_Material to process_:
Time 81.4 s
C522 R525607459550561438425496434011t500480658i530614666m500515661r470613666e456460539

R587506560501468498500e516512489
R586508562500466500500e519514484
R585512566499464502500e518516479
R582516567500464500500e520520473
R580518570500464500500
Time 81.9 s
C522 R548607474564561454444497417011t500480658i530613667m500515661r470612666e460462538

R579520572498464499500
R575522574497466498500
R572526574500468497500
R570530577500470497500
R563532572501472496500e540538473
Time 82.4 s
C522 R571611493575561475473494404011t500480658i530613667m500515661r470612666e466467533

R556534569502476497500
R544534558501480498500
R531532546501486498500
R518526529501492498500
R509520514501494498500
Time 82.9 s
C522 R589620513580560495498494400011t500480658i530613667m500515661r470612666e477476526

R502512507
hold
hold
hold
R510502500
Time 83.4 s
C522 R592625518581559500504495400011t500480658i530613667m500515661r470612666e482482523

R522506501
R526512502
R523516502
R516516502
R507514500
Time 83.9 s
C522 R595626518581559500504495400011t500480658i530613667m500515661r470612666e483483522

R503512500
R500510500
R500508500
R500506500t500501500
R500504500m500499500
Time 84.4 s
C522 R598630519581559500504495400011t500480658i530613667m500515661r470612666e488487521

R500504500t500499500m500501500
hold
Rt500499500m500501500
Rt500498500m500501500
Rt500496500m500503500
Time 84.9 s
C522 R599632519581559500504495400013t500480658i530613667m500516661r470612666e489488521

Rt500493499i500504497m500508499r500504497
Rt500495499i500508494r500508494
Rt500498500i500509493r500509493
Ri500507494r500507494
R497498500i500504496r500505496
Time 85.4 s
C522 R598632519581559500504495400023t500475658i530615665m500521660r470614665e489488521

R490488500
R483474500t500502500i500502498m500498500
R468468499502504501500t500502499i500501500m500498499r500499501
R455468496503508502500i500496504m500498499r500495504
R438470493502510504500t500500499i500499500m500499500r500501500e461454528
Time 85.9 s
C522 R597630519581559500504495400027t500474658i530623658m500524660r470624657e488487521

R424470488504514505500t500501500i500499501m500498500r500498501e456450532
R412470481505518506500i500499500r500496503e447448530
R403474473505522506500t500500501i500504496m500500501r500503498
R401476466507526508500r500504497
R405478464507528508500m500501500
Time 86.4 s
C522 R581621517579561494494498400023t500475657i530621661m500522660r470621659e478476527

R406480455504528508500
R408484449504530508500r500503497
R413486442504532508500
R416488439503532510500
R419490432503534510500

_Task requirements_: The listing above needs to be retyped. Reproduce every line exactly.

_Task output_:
Time 81.4 s
C522 R525607459550561438425496434011t500480658i530614666m500515661r470613666e456460539

R587506560501468498500e516512489
R586508562500466500500e519514484
R585512566499464502500e518516479
R582516567500464500500e520520473
R580518570500464500500
Time 81.9 s
C522 R548607474564561454444497417011t500480658i530613667m500515661r470612666e460462538

R579520572498464499500
R575522574497466498500
R572526574500468497500
R570530577500470497500
R563532572501472496500e540538473
Time 82.4 s
C522 R571611493575561475473494404011t500480658i530613667m500515661r470612666e466467533

R556534569502476497500
R544534558501480498500
R531532546501486498500
R518526529501492498500
R509520514501494498500
Time 82.9 s
C522 R589620513580560495498494400011t500480658i530613667m500515661r470612666e477476526

R502512507
hold
hold
hold
R510502500
Time 83.4 s
C522 R592625518581559500504495400011t500480658i530613667m500515661r470612666e482482523

R522506501
R526512502
R523516502
R516516502
R507514500
Time 83.9 s
C522 R595626518581559500504495400011t500480658i530613667m500515661r470612666e483483522

R503512500
R500510500
R500508500
R500506500t500501500
R500504500m500499500
Time 84.4 s
C522 R598630519581559500504495400011t500480658i530613667m500515661r470612666e488487521

R500504500t500499500m500501500
hold
Rt500499500m500501500
Rt500498500m500501500
Rt500496500m500503500
Time 84.9 s
C522 R599632519581559500504495400013t500480658i530613667m500516661r470612666e489488521

Rt500493499i500504497m500508499r500504497
Rt500495499i500508494r500508494
Rt500498500i500509493r500509493
Ri500507494r500507494
R497498500i500504496r500505496
Time 85.4 s
C522 R598632519581559500504495400023t500475658i530615665m500521660r470614665e489488521

R490488500
R483474500t500502500i500502498m500498500
R468468499502504501500t500502499i500501500m500498499r500499501
R455468496503508502500i500496504m500498499r500495504
R438470493502510504500t500500499i500499500m500499500r500501500e461454528
Time 85.9 s
C522 R597630519581559500504495400027t500474658i530623658m500524660r470624657e488487521

R424470488504514505500t500501500i500499501m500498500r500498501e456450532
R412470481505518506500i500499500r500496503e447448530
R403474473505522506500t500500501i500504496m500500501r500503498
R401476466507526508500r500504497
R405478464507528508500m500501500
Time 86.4 s
C522 R581621517579561494494498400023t500475657i530621661m500522660r470621659e478476527

R406480455504528508500
R408484449504530508500r500503497
R413486442504532508500
R416488439503532510500
R419490432503534510500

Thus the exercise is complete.